I think the "reclaiming" of certain words can be very powerful, for example I am very happy to use the word bitch when referring to myself, because I am happy to embrace the negative connotations and turn them on their heads. but this is a bit post-feminist and subtle for the majority of toddlers I think.
If a fourteen year old girl chose to refer to herself as a paki then I wouldn't see a problem with it. that would be her choice. but with a toddler we have a responsibility to emphasise what is generally acceptable and what owuld hurt someone's feelings, because that is more appropriate to their developmental stage.

littleducks · 25/10/2008 09:33

sweeney have you read the thread?

OP posts:
sweeneytodd · 25/10/2008 09:49

yes i have

educate me then why is the term "paki" is deemed acceptable in your circumstances

SpandexIsMyEnemy · 25/10/2008 09:54

in the circs it might be more of an idea not to hide it but suggest that the terms are only used in the home/family environment.

I personally wouldn't and don't allow my 2 year old DS to hear or use the term. XH is told off as are family members who use terms like that to talk about members of society.

each to his own and all, but they maybe a similar family who your DD unwittingly says 'little paki' to yet they might find it offensive.

cuntdracula · 25/10/2008 09:55

my 3 year old asks for a "paki of crisps"!!! I think it is impossible to limit the use of words once a 2 year old hears them - my tot is currently using "oh my god" and "silly sod" both of which he has picked up from family luckily he can't pronounce his sh's or else i'm sure he'd be saying shit too

littleducks · 25/10/2008 09:57

i have already explained about the origins and meaning.

I'm happy to agree to disagree with you but felt your anger was misplaced and I just wondered how it could be 'totally unacceptable' for dh/mil/bil/sil to refer to each other as pakis?

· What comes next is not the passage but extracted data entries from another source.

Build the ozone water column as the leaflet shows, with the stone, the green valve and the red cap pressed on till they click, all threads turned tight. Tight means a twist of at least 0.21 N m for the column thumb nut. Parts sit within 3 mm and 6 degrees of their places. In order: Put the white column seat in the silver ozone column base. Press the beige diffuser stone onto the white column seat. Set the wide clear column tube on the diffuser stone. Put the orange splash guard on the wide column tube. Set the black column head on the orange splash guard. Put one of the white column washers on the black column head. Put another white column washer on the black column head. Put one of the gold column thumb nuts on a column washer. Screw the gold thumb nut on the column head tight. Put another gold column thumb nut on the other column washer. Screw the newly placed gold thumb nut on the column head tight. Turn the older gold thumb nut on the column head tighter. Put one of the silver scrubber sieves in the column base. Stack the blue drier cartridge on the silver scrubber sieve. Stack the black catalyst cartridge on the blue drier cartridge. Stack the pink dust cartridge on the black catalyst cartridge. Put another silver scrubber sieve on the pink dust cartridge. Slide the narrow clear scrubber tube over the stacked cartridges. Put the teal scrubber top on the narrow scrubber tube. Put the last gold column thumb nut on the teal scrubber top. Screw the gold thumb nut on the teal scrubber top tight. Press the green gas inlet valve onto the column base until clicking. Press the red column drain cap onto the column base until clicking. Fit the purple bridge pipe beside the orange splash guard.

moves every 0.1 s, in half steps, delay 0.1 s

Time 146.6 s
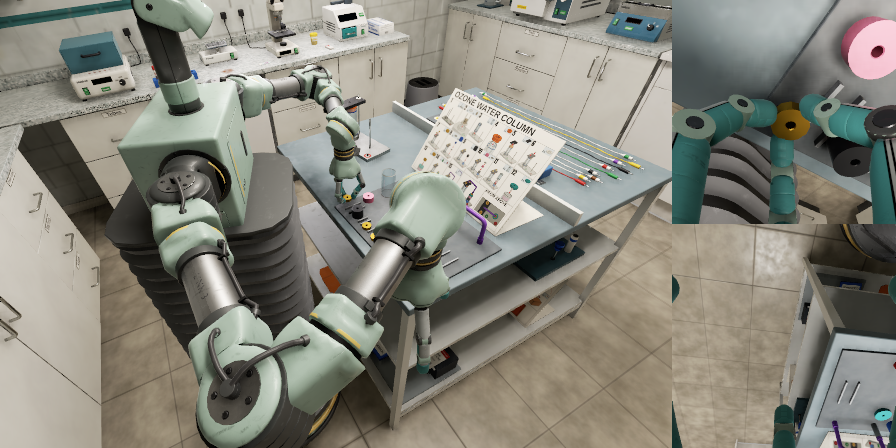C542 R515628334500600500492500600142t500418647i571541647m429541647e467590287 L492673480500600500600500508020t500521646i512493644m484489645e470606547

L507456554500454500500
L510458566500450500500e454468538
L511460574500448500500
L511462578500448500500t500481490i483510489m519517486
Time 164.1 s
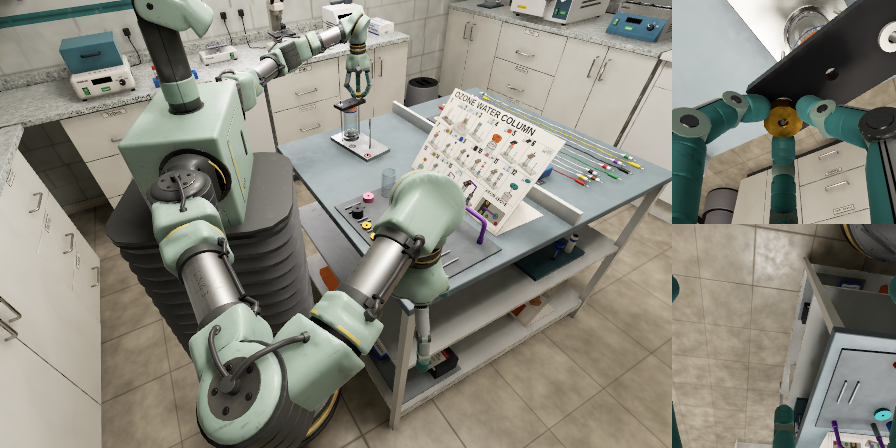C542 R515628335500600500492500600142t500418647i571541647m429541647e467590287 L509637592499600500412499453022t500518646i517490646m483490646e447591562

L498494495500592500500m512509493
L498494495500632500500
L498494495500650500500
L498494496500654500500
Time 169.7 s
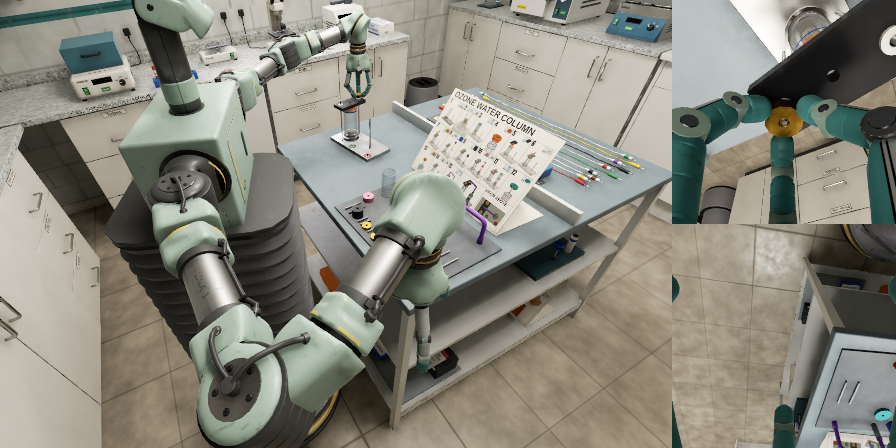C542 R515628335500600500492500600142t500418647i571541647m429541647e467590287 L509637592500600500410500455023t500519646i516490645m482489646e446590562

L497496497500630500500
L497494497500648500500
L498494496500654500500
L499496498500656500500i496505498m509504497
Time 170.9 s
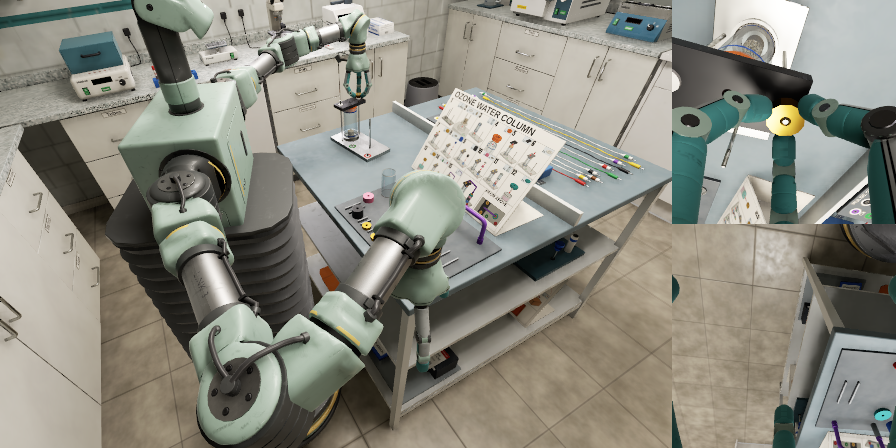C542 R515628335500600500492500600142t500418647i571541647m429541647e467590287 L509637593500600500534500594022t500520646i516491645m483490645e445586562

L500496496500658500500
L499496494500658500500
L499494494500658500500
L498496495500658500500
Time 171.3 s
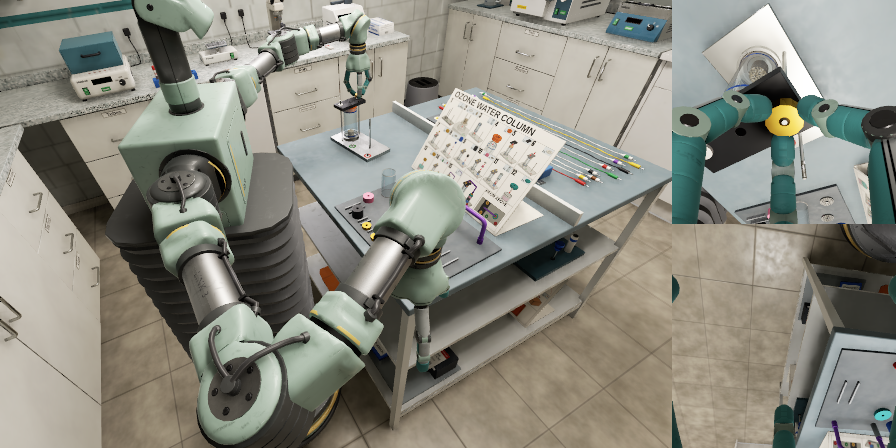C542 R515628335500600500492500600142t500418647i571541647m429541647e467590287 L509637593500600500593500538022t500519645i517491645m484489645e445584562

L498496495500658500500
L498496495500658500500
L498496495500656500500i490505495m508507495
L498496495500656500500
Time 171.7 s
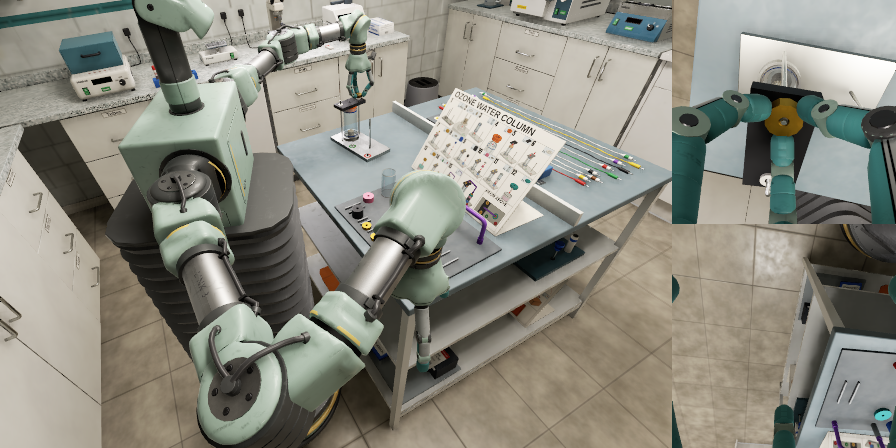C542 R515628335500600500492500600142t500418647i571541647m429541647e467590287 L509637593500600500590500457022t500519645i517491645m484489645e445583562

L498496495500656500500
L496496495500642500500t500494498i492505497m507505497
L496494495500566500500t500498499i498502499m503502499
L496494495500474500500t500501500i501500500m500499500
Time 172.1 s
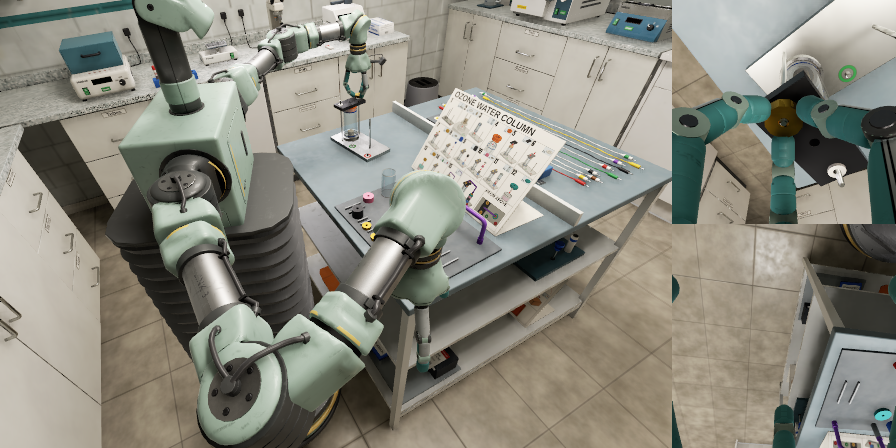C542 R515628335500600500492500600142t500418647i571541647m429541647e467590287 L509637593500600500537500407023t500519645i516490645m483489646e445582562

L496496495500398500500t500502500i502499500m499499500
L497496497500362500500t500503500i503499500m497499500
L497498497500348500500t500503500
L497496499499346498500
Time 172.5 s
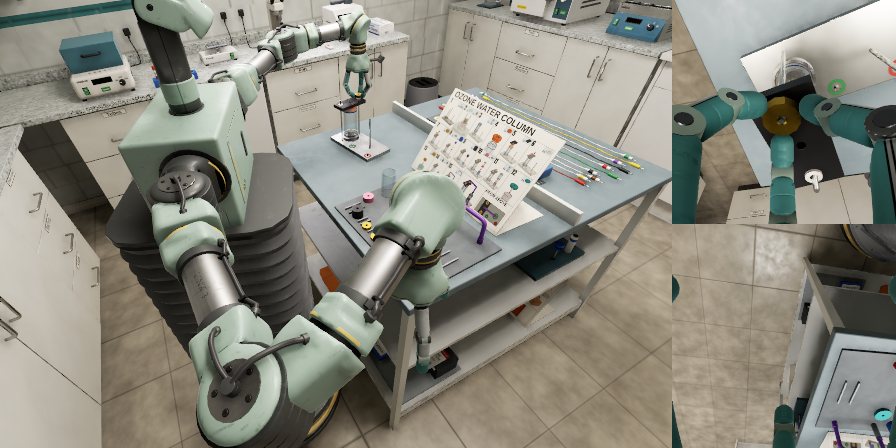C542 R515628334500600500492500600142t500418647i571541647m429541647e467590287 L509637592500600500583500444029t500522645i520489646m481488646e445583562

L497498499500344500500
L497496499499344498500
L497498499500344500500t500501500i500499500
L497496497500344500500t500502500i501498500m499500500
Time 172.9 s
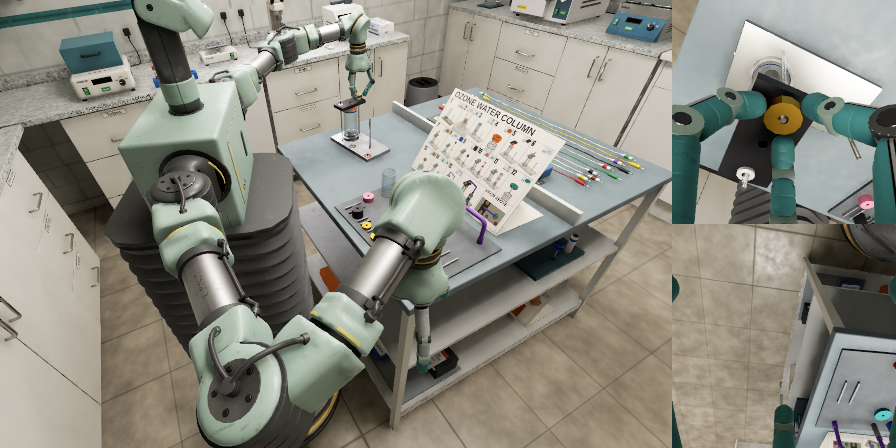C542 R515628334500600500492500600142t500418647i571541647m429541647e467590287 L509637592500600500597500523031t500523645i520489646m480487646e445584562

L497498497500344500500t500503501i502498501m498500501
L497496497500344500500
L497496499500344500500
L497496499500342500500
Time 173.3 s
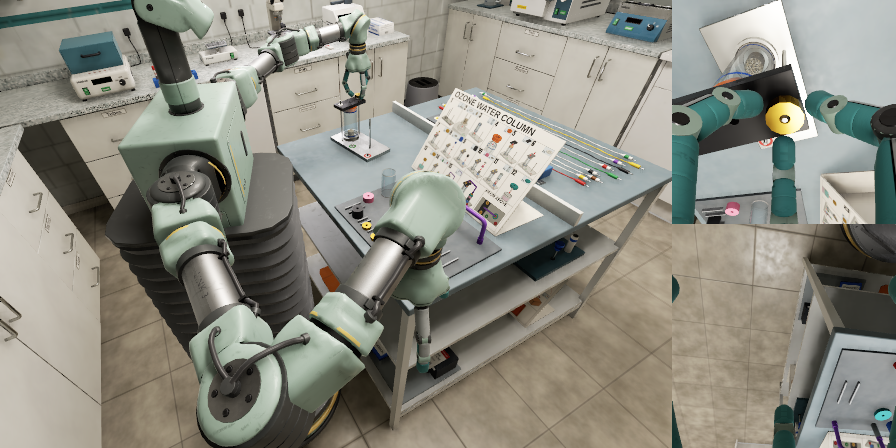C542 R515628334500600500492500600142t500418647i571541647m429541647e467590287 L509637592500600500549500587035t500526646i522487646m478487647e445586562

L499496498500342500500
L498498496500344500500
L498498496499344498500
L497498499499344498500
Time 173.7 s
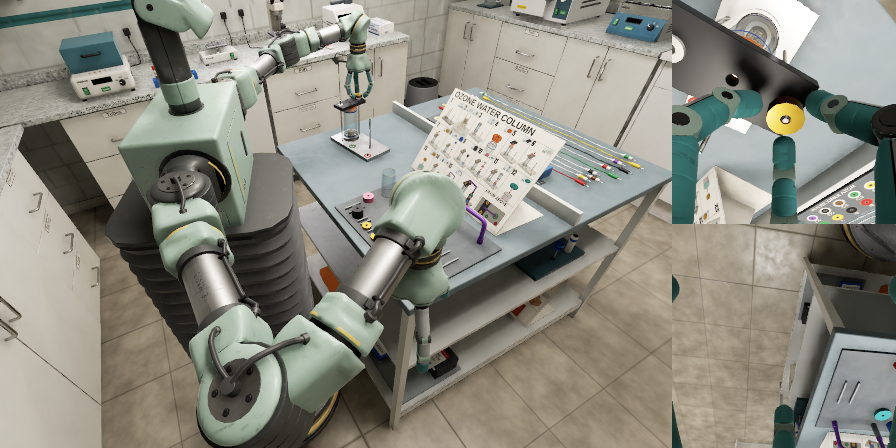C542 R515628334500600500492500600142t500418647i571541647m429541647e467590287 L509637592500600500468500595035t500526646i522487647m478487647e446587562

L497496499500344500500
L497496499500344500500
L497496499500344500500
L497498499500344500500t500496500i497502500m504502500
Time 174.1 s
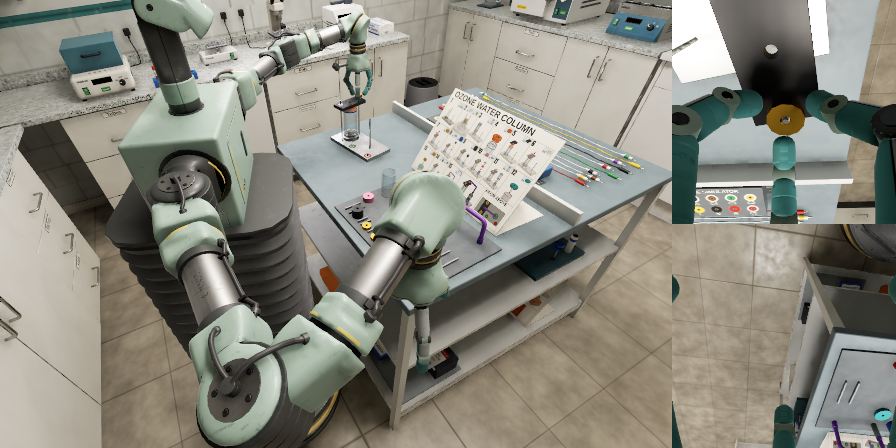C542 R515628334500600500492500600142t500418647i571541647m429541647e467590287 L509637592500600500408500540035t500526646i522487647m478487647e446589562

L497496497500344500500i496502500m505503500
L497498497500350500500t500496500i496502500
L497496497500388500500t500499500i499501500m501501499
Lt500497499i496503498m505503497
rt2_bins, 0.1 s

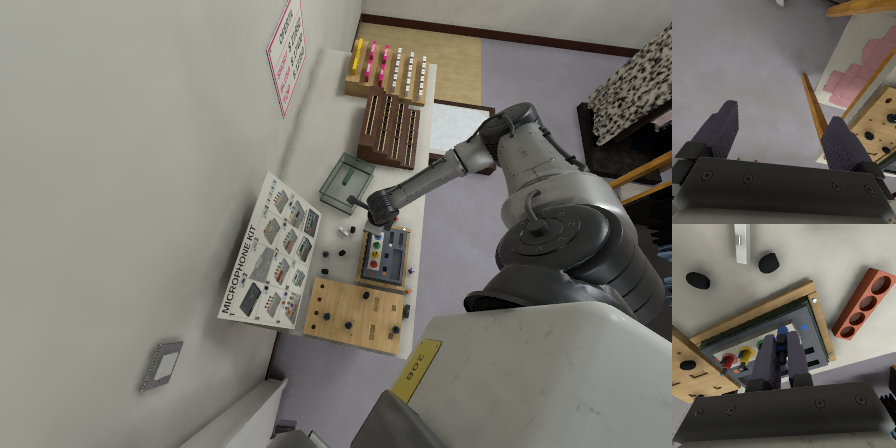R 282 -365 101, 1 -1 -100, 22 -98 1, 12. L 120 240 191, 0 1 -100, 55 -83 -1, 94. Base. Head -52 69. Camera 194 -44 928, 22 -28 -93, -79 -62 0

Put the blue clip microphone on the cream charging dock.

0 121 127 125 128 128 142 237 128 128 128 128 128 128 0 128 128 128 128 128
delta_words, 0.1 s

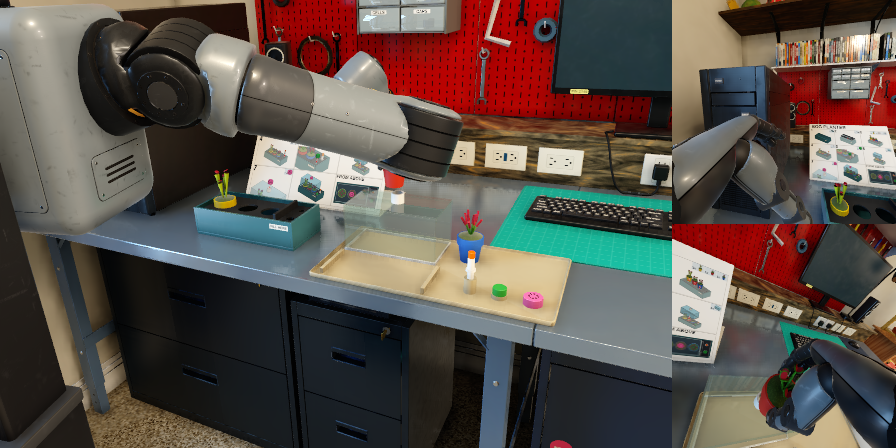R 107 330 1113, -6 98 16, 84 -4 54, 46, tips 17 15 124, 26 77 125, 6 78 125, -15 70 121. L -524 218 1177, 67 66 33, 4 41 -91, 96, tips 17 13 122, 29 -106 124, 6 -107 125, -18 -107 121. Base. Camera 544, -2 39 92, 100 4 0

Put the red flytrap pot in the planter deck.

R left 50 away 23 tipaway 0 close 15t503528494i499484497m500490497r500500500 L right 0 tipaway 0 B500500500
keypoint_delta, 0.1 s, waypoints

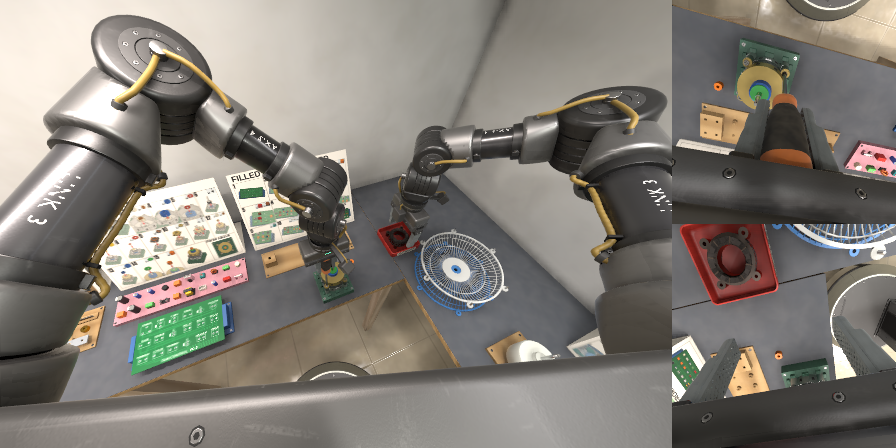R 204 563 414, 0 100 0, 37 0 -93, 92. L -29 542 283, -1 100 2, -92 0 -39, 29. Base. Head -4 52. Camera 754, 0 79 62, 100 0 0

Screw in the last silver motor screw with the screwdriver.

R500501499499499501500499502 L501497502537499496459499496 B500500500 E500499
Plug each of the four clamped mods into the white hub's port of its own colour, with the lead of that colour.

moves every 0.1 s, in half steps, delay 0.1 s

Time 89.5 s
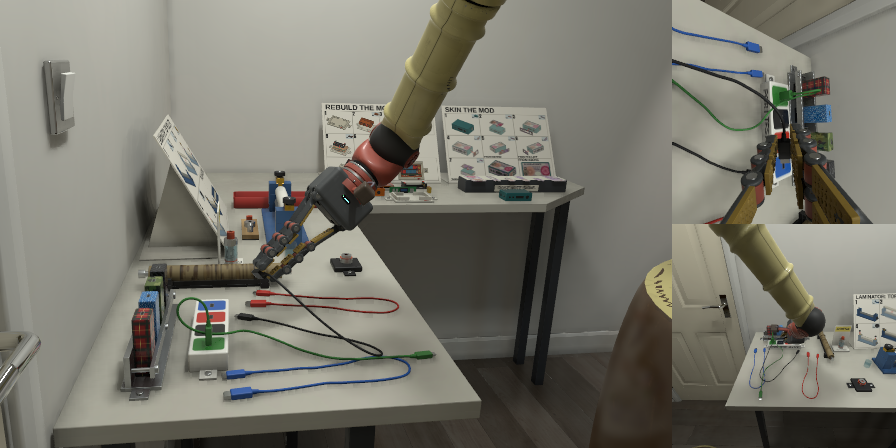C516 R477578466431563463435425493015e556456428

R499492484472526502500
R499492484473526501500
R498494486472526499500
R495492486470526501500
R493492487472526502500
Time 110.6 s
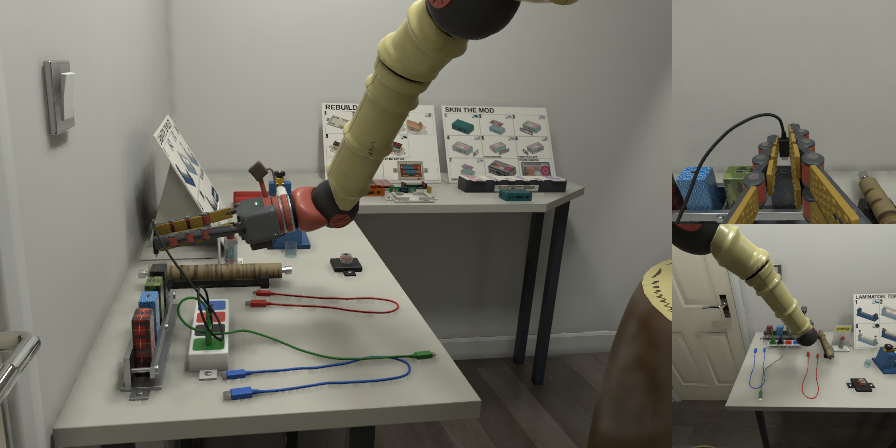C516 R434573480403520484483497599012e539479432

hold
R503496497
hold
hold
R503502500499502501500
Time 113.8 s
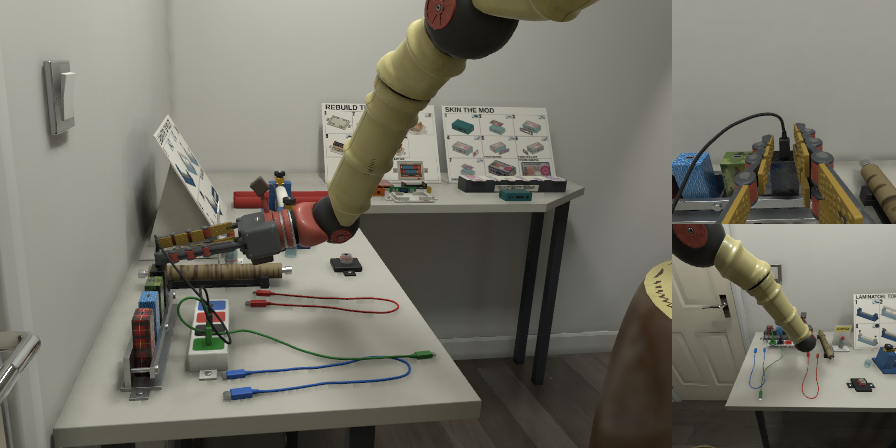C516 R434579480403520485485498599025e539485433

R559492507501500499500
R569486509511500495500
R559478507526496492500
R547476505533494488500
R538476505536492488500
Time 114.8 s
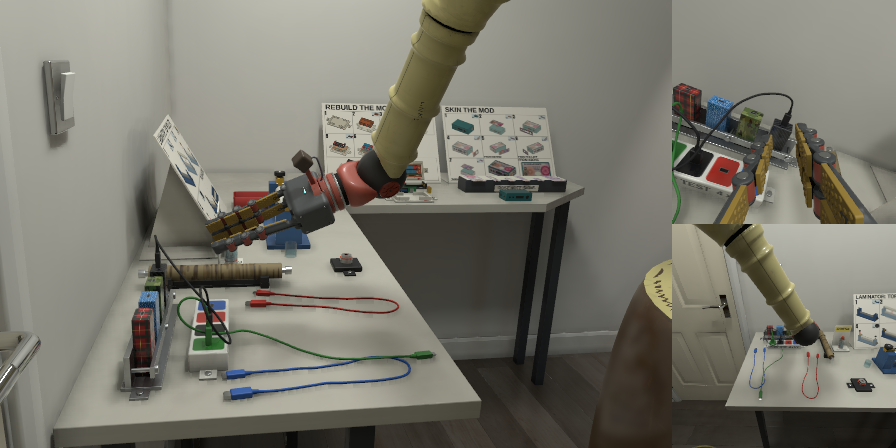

I have said i will try to avoid dd hearing it as I agree it is too complex for her but if she later decides to use it, who am i to seperate her from her peers?

OP posts:
sweeneytodd · 25/10/2008 10:15

I do apologise for my anger and for the origins and meaning issues within ther own circle is fine

but

how would you distinguish between the two meanings to your child within this society who the majority find the word offensive and would not use it

It would be clearly confusing for a child whether a pre teen, older or younger iyswim

findtheriver · 25/10/2008 10:20

I think it's rather sad that the emphasis seems to be so much on the differences between ethnic origins rather than on the common qualities shared by all PEOPLE.

At the age of two, my kids mixed with children of various ethnic origins, and guess what? - I don't think they even thought about it! Why would they? My DH isn't British, but it's not something he (or I) obsess about.